Günlük
- Type: Daily newspaper
- Founded: 19 January 2009
- Ceased publication: 4 April 2011
- Language: Turkish
- Headquarters: Istanbul, Turkey

= Günlük =

Former newspaper in Turkey

Günlük (Daily) was a Turkish newspaper known for its writing about Kurdish issues. It was published from 2009 to 2011.

It was closed for a period of two months in 2009 under court order because of material deemed "terrorist propaganda" under Turkey's Press Law. One case related to an article by Amir Hassanpour, "Linguistic Rights in the Linguistic Systems of the Developed World: State, Market and Communication Technologies", which included a passing mention of the PKK. The monthly periodical Vesta had published the same article in 2003 without sanction. The newspaper and its journalists were often engaged in legal disputes with the Turkish authorities.
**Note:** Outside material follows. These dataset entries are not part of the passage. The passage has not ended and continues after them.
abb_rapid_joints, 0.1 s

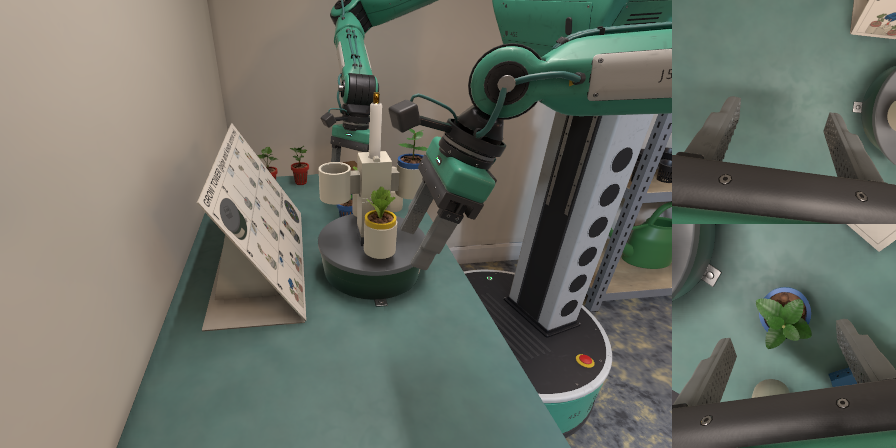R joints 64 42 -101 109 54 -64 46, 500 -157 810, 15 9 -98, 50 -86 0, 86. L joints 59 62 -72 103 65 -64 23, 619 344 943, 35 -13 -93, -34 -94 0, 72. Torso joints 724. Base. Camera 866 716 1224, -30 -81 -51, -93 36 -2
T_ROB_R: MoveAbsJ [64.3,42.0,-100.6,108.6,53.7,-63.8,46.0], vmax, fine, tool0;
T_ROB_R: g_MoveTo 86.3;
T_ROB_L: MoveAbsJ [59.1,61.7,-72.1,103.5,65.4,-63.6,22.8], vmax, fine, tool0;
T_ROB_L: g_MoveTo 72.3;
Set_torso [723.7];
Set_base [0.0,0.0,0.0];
The journalists faced terror related charges for an interview with Murat Karayilan, at the time the chairman of the Kurdistan Union of Communities (KCK), but in November 2010 where found not quilty. The paper's executive editors were Ayhan Bilgen and Filiz Koçali were both prosecuted; charges against the former were dropped, while the latter was acquitted. In 2013 the ECHR awarded damages for the suspensions, judging a violation of Article 10 of the European Convention on Human Rights.